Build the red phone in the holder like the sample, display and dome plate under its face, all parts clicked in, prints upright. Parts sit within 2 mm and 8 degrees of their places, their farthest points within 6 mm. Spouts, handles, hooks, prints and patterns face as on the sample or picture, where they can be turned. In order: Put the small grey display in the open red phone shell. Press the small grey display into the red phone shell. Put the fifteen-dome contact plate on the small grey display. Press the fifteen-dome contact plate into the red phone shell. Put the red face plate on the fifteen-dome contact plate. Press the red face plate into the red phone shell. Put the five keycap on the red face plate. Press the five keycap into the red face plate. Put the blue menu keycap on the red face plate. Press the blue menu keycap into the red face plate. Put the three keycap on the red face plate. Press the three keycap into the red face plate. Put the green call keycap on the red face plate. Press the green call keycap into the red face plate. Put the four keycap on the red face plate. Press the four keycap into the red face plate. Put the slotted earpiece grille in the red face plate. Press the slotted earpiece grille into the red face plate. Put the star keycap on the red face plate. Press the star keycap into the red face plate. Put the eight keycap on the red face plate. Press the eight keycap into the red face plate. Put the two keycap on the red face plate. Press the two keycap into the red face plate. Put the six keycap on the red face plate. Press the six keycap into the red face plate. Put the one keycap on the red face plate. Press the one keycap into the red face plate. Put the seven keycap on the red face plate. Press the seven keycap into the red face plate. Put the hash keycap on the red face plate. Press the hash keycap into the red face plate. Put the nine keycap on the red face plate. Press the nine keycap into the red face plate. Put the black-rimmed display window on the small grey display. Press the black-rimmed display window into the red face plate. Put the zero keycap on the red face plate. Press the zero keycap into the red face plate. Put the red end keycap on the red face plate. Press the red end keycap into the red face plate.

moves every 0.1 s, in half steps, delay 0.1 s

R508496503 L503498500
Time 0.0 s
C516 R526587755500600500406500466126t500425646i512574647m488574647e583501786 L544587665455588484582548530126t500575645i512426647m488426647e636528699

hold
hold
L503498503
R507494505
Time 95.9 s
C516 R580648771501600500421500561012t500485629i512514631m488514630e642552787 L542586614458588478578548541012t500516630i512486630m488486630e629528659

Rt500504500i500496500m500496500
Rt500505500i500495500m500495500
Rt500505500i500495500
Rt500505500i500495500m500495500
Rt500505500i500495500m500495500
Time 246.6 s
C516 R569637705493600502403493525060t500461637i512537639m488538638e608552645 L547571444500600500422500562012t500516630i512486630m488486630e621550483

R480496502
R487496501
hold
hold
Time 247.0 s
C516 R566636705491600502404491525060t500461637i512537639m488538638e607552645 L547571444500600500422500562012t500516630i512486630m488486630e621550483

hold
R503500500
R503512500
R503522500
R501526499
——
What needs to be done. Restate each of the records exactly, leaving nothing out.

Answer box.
Build the red phone in the holder like the sample, display and dome plate under its face, all parts clicked in, prints upright. Parts sit within 2 mm and 8 degrees of their places, their farthest points within 6 mm. Spouts, handles, hooks, prints and patterns face as on the sample or picture, where they can be turned. In order: Put the small grey display in the open red phone shell. Press the small grey display into the red phone shell. Put the fifteen-dome contact plate on the small grey display. Press the fifteen-dome contact plate into the red phone shell. Put the red face plate on the fifteen-dome contact plate. Press the red face plate into the red phone shell. Put the five keycap on the red face plate. Press the five keycap into the red face plate. Put the blue menu keycap on the red face plate. Press the blue menu keycap into the red face plate. Put the three keycap on the red face plate. Press the three keycap into the red face plate. Put the green call keycap on the red face plate. Press the green call keycap into the red face plate. Put the four keycap on the red face plate. Press the four keycap into the red face plate. Put the slotted earpiece grille in the red face plate. Press the slotted earpiece grille into the red face plate. Put the star keycap on the red face plate. Press the star keycap into the red face plate. Put the eight keycap on the red face plate. Press the eight keycap into the red face plate. Put the two keycap on the red face plate. Press the two keycap into the red face plate. Put the six keycap on the red face plate. Press the six keycap into the red face plate. Put the one keycap on the red face plate. Press the one keycap into the red face plate. Put the seven keycap on the red face plate. Press the seven keycap into the red face plate. Put the hash keycap on the red face plate. Press the hash keycap into the red face plate. Put the nine keycap on the red face plate. Press the nine keycap into the red face plate. Put the black-rimmed display window on the small grey display. Press the black-rimmed display window into the red face plate. Put the zero keycap on the red face plate. Press the zero keycap into the red face plate. Put the red end keycap on the red face plate. Press the red end keycap into the red face plate.

moves every 0.1 s, in half steps, delay 0.1 s

R508496503 L503498500
Time 0.0 s
C516 R526587755500600500406500466126t500425646i512574647m488574647e583501786 L544587665455588484582548530126t500575645i512426647m488426647e636528699

hold
hold
L503498503
R507494505
Time 95.9 s
C516 R580648771501600500421500561012t500485629i512514631m488514630e642552787 L542586614458588478578548541012t500516630i512486630m488486630e629528659

Rt500504500i500496500m500496500
Rt500505500i500495500m500495500
Rt500505500i500495500
Rt500505500i500495500m500495500
Rt500505500i500495500m500495500
Time 246.6 s
C516 R569637705493600502403493525060t500461637i512537639m488538638e608552645 L547571444500600500422500562012t500516630i512486630m488486630e621550483

R480496502
R487496501
hold
hold
Time 247.0 s
C516 R566636705491600502404491525060t500461637i512537639m488538638e607552645 L547571444500600500422500562012t500516630i512486630m488486630e621550483

hold
R503500500
R503512500
R503522500
R501526499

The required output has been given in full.